As I read these verses, first of all I am reminded that Christ is quite unlike any of us.  Whereas I do not know what the future holds and cannot see into the secret will of God, Jesus being fully God as well as fully man sees and knows everything. Jesus knew what his future held, not just in his lifetime but from the before the very foundation of time and space. Knowing all of that, Jesus still came, knowing he must suffer, be rejected, mocked handed over and killed. Why did Jesus do that? Well we often talk about him doing it for us but actually Hebrews 12:2 tells us that we are to look

to Jesus, the founder and perfecter of our faith, who for the joy that was set before him endured the cross, despising the shame, and is seated at the right hand of the throne of God.”

It was because Jesus knew what was beyond, with certainty he knew that what he gave up would return to him that he was able to lay down his life.
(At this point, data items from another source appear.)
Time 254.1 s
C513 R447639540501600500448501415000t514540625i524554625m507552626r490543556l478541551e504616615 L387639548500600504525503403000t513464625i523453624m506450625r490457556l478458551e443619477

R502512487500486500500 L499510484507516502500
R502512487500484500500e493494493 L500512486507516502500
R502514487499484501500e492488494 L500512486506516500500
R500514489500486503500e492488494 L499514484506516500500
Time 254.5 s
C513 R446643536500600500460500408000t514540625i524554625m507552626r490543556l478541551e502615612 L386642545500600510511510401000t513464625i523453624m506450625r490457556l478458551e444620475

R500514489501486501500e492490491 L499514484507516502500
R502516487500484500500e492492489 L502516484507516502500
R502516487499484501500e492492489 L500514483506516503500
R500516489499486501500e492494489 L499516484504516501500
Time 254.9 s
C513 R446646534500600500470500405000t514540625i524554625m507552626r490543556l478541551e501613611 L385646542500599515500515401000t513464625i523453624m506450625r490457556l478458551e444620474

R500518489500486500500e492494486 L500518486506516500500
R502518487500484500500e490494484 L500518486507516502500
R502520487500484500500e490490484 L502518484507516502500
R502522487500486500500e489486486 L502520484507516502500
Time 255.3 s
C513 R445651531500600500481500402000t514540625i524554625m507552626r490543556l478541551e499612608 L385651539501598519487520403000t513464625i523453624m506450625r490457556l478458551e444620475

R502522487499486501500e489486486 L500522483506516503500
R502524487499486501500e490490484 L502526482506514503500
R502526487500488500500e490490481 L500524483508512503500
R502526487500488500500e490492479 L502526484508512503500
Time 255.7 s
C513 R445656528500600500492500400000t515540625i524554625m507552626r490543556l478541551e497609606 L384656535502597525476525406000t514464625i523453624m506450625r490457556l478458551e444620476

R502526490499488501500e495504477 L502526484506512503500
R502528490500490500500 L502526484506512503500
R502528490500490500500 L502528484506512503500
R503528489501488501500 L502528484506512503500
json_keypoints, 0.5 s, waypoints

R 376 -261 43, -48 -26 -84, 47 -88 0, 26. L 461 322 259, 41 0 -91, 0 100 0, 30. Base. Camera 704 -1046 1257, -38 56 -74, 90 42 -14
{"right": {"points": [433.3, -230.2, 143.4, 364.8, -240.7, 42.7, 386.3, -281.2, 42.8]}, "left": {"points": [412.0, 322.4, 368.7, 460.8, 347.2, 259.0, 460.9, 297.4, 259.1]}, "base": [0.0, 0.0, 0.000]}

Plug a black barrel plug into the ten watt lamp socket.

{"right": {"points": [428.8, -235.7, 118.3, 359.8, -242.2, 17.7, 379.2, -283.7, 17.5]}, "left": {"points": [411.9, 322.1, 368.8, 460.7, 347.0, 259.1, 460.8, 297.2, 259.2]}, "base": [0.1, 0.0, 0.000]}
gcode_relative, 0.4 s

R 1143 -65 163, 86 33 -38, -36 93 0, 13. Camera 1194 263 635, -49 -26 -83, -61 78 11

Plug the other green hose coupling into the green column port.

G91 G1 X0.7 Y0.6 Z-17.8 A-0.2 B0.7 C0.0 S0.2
  • Where is hope in the passage?

This then points us to the hope we have. The future in this life may be uncertain. It is not that there are not good things to look forward to.  I am currently in self-isolation due to Coronavirus. We are all living in strange times, schools are closed, people are in lockdown, our church cannot gather physically together. These are testing times but we keep on sharing the good news about Jesus (via texts, emails and phone), we keep loving our neighbours. We do that looking forward  to 3 months from now when we hope that the worst of the pandemic will have passed. We look forward to life returning to normal. We look forward to a big celebration as we gather again as church (I am imagining Christmas, Easter, Pentecost, Harvest and New Year all rolled into one).  There is he constant reminder of the presence of the Holy Spirit with us. However, we cannot guarantee that. Some of us may not make it through, many sadly will die, we are likely to lose loved ones.  Others will be hard hit financially.  Some businesses won’t make it through. Some churches may not make it through.

However, we look with Jesus further beyond the here and now to the great celebration, all of our Christmases, Easters, Pentecosts, Harvests and New-Years will be rolled into one and multiplied ten thousand, thousand times when Christ returns.  That is the joy we have set before us in him.

  • A Look at ourselves
  1. How do you feel when people panic buy and hoard? How does this text encourage us to respond?
  • What are you tempted to hold onto tightly?
  • In what ways can we be giving generously at this time?
  • How does this verse encourage you personally as we face these next few months?

Please note comments are open for (on topic) discussion. You can also watch the talk by clicking below.

[1] H/T David Gibson, Life Lived Backwards

[2] Hypothetically … not a prophecy.